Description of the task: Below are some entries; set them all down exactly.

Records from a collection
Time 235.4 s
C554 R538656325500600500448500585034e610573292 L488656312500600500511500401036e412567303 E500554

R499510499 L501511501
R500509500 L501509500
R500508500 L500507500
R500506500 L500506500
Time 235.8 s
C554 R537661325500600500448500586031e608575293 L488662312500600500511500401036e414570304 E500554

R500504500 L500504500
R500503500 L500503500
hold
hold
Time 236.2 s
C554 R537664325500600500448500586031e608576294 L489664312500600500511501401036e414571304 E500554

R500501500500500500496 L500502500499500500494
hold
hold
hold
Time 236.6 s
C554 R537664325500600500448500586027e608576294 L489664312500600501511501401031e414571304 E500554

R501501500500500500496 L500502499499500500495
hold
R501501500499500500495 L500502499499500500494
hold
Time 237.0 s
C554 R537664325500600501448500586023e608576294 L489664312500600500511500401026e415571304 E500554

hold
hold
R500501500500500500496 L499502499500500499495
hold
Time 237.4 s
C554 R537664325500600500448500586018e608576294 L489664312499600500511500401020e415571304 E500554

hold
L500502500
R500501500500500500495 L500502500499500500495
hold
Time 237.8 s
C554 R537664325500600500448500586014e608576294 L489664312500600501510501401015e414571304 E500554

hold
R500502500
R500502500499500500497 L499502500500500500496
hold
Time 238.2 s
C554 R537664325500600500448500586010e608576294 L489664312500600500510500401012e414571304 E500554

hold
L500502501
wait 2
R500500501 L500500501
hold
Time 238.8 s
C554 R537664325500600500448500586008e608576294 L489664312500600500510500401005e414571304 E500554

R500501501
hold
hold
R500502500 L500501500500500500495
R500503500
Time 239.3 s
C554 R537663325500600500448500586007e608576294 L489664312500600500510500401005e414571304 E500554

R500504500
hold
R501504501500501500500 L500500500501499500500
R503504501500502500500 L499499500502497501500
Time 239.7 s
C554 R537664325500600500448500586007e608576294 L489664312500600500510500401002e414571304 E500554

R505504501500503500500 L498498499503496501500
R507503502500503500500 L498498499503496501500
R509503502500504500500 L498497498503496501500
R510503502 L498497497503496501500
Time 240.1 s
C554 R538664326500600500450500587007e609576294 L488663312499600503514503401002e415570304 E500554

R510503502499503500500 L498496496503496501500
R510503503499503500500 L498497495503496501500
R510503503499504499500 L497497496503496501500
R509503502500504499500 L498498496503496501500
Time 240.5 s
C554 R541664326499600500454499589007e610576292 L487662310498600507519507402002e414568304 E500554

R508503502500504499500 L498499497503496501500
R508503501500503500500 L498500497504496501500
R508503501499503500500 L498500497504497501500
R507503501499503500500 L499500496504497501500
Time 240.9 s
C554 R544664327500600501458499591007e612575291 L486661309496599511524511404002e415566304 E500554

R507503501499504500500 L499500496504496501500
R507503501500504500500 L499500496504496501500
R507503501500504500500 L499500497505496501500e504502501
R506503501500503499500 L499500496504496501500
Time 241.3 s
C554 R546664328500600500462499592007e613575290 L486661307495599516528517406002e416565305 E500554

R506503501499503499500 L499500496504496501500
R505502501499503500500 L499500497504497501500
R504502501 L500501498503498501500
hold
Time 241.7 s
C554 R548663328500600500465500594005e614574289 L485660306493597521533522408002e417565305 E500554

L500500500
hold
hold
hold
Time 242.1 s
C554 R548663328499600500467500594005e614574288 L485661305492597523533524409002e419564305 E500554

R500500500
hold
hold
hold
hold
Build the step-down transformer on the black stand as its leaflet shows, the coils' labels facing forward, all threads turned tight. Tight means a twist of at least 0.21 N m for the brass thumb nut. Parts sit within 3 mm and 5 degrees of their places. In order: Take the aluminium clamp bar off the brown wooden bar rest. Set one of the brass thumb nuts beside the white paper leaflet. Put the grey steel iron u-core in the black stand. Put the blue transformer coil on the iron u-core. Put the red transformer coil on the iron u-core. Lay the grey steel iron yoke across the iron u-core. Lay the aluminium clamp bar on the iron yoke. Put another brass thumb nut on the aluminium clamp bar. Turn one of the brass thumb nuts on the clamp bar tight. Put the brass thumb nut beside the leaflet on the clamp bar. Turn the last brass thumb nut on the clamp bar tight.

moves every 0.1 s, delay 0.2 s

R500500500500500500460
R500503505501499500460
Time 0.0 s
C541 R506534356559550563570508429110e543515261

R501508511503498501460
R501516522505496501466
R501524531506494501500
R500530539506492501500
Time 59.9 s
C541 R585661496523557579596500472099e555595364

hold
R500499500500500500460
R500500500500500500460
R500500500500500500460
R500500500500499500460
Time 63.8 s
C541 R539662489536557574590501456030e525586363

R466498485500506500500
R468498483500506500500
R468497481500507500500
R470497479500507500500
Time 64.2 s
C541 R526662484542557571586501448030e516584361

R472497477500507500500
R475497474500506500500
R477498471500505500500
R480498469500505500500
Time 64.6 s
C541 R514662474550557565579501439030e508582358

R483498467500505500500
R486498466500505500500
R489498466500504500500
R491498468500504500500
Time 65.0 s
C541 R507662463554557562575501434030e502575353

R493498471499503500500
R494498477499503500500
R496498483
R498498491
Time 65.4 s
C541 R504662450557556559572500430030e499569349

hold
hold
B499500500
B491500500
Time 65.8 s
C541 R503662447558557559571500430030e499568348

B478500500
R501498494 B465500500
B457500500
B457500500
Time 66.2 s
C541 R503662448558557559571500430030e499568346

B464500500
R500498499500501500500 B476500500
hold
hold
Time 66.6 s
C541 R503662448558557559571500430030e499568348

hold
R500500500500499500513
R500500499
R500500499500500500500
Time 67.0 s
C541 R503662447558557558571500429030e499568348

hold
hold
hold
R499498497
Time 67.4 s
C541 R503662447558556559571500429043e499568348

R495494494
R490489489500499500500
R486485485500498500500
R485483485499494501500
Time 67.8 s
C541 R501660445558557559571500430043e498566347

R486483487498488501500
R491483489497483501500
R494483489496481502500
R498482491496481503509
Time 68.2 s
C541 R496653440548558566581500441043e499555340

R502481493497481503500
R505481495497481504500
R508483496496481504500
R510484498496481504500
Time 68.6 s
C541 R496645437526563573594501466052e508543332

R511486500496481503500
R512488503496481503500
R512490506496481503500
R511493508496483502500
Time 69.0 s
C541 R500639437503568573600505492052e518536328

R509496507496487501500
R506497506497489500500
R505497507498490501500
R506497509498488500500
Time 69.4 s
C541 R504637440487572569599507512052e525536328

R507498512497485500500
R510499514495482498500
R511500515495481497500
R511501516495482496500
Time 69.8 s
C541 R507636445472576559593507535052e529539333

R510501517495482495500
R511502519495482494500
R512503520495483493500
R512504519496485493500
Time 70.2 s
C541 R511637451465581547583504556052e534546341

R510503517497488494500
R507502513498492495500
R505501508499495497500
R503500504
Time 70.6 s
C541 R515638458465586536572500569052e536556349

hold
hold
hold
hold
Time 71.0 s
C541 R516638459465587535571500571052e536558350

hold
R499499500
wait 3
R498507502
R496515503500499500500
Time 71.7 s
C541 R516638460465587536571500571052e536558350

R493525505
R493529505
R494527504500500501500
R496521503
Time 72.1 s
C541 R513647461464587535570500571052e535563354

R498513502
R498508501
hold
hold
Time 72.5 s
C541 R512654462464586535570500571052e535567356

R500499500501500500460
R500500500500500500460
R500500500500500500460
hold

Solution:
Time 235.4 s
C554 R538656325500600500448500585034e610573292 L488656312500600500511500401036e412567303 E500554

R499510499 L501511501
R500509500 L501509500
R500508500 L500507500
R500506500 L500506500
Time 235.8 s
C554 R537661325500600500448500586031e608575293 L488662312500600500511500401036e414570304 E500554

R500504500 L500504500
R500503500 L500503500
hold
hold
Time 236.2 s
C554 R537664325500600500448500586031e608576294 L489664312500600500511501401036e414571304 E500554

R500501500500500500496 L500502500499500500494
hold
hold
hold
Time 236.6 s
C554 R537664325500600500448500586027e608576294 L489664312500600501511501401031e414571304 E500554

R501501500500500500496 L500502499499500500495
hold
R501501500499500500495 L500502499499500500494
hold
Time 237.0 s
C554 R537664325500600501448500586023e608576294 L489664312500600500511500401026e415571304 E500554

hold
hold
R500501500500500500496 L499502499500500499495
hold
Time 237.4 s
C554 R537664325500600500448500586018e608576294 L489664312499600500511500401020e415571304 E500554

hold
L500502500
R500501500500500500495 L500502500499500500495
hold
Time 237.8 s
C554 R537664325500600500448500586014e608576294 L489664312500600501510501401015e414571304 E500554

hold
R500502500
R500502500499500500497 L499502500500500500496
hold
Time 238.2 s
C554 R537664325500600500448500586010e608576294 L489664312500600500510500401012e414571304 E500554

hold
L500502501
wait 2
R500500501 L500500501
hold
Time 238.8 s
C554 R537664325500600500448500586008e608576294 L489664312500600500510500401005e414571304 E500554

R500501501
hold
hold
R500502500 L500501500500500500495
R500503500
Time 239.3 s
C554 R537663325500600500448500586007e608576294 L489664312500600500510500401005e414571304 E500554

R500504500
hold
R501504501500501500500 L500500500501499500500
R503504501500502500500 L499499500502497501500
Time 239.7 s
C554 R537664325500600500448500586007e608576294 L489664312500600500510500401002e414571304 E500554

R505504501500503500500 L498498499503496501500
R507503502500503500500 L498498499503496501500
R509503502500504500500 L498497498503496501500
R510503502 L498497497503496501500
Time 240.1 s
C554 R538664326500600500450500587007e609576294 L488663312499600503514503401002e415570304 E500554

R510503502499503500500 L498496496503496501500
R510503503499503500500 L498497495503496501500
R510503503499504499500 L497497496503496501500
R509503502500504499500 L498498496503496501500
Time 240.5 s
C554 R541664326499600500454499589007e610576292 L487662310498600507519507402002e414568304 E500554

R508503502500504499500 L498499497503496501500
R508503501500503500500 L498500497504496501500
R508503501499503500500 L498500497504497501500
R507503501499503500500 L499500496504497501500
Time 240.9 s
C554 R544664327500600501458499591007e612575291 L486661309496599511524511404002e415566304 E500554

R507503501499504500500 L499500496504496501500
R507503501500504500500 L499500496504496501500
R507503501500504500500 L499500497505496501500e504502501
R506503501500503499500 L499500496504496501500
Time 241.3 s
C554 R546664328500600500462499592007e613575290 L486661307495599516528517406002e416565305 E500554

R506503501499503499500 L499500496504496501500
R505502501499503500500 L499500497504497501500
R504502501 L500501498503498501500
hold
Time 241.7 s
C554 R548663328500600500465500594005e614574289 L485660306493597521533522408002e417565305 E500554

L500500500
hold
hold
hold
Time 242.1 s
C554 R548663328499600500467500594005e614574288 L485661305492597523533524409002e419564305 E500554

R500500500
hold
hold
hold
hold
Build the step-down transformer on the black stand as its leaflet shows, the coils' labels facing forward, all threads turned tight. Tight means a twist of at least 0.21 N m for the brass thumb nut. Parts sit within 3 mm and 5 degrees of their places. In order: Take the aluminium clamp bar off the brown wooden bar rest. Set one of the brass thumb nuts beside the white paper leaflet. Put the grey steel iron u-core in the black stand. Put the blue transformer coil on the iron u-core. Put the red transformer coil on the iron u-core. Lay the grey steel iron yoke across the iron u-core. Lay the aluminium clamp bar on the iron yoke. Put another brass thumb nut on the aluminium clamp bar. Turn one of the brass thumb nuts on the clamp bar tight. Put the brass thumb nut beside the leaflet on the clamp bar. Turn the last brass thumb nut on the clamp bar tight.

moves every 0.1 s, delay 0.2 s

R500500500500500500460
R500503505501499500460
Time 0.0 s
C541 R506534356559550563570508429110e543515261

R501508511503498501460
R501516522505496501466
R501524531506494501500
R500530539506492501500
Time 59.9 s
C541 R585661496523557579596500472099e555595364

hold
R500499500500500500460
R500500500500500500460
R500500500500500500460
R500500500500499500460
Time 63.8 s
C541 R539662489536557574590501456030e525586363

R466498485500506500500
R468498483500506500500
R468497481500507500500
R470497479500507500500
Time 64.2 s
C541 R526662484542557571586501448030e516584361

R472497477500507500500
R475497474500506500500
R477498471500505500500
R480498469500505500500
Time 64.6 s
C541 R514662474550557565579501439030e508582358

R483498467500505500500
R486498466500505500500
R489498466500504500500
R491498468500504500500
Time 65.0 s
C541 R507662463554557562575501434030e502575353

R493498471499503500500
R494498477499503500500
R496498483
R498498491
Time 65.4 s
C541 R504662450557556559572500430030e499569349

hold
hold
B499500500
B491500500
Time 65.8 s
C541 R503662447558557559571500430030e499568348

B478500500
R501498494 B465500500
B457500500
B457500500
Time 66.2 s
C541 R503662448558557559571500430030e499568346

B464500500
R500498499500501500500 B476500500
hold
hold
Time 66.6 s
C541 R503662448558557559571500430030e499568348

hold
R500500500500499500513
R500500499
R500500499500500500500
Time 67.0 s
C541 R503662447558557558571500429030e499568348

hold
hold
hold
R499498497
Time 67.4 s
C541 R503662447558556559571500429043e499568348

R495494494
R490489489500499500500
R486485485500498500500
R485483485499494501500
Time 67.8 s
C541 R501660445558557559571500430043e498566347

R486483487498488501500
R491483489497483501500
R494483489496481502500
R498482491496481503509
Time 68.2 s
C541 R496653440548558566581500441043e499555340

R502481493497481503500
R505481495497481504500
R508483496496481504500
R510484498496481504500
Time 68.6 s
C541 R496645437526563573594501466052e508543332

R511486500496481503500
R512488503496481503500
R512490506496481503500
R511493508496483502500
Time 69.0 s
C541 R500639437503568573600505492052e518536328

R509496507496487501500
R506497506497489500500
R505497507498490501500
R506497509498488500500
Time 69.4 s
C541 R504637440487572569599507512052e525536328

R507498512497485500500
R510499514495482498500
R511500515495481497500
R511501516495482496500
Time 69.8 s
C541 R507636445472576559593507535052e529539333

R510501517495482495500
R511502519495482494500
R512503520495483493500
R512504519496485493500
Time 70.2 s
C541 R511637451465581547583504556052e534546341

R510503517497488494500
R507502513498492495500
R505501508499495497500
R503500504
Time 70.6 s
C541 R515638458465586536572500569052e536556349

hold
hold
hold
hold
Time 71.0 s
C541 R516638459465587535571500571052e536558350

hold
R499499500
wait 3
R498507502
R496515503500499500500
Time 71.7 s
C541 R516638460465587536571500571052e536558350

R493525505
R493529505
R494527504500500501500
R496521503
Time 72.1 s
C541 R513647461464587535570500571052e535563354

R498513502
R498508501
hold
hold
Time 72.5 s
C541 R512654462464586535570500571052e535567356

R500499500501500500460
R500500500500500500460
R500500500500500500460
hold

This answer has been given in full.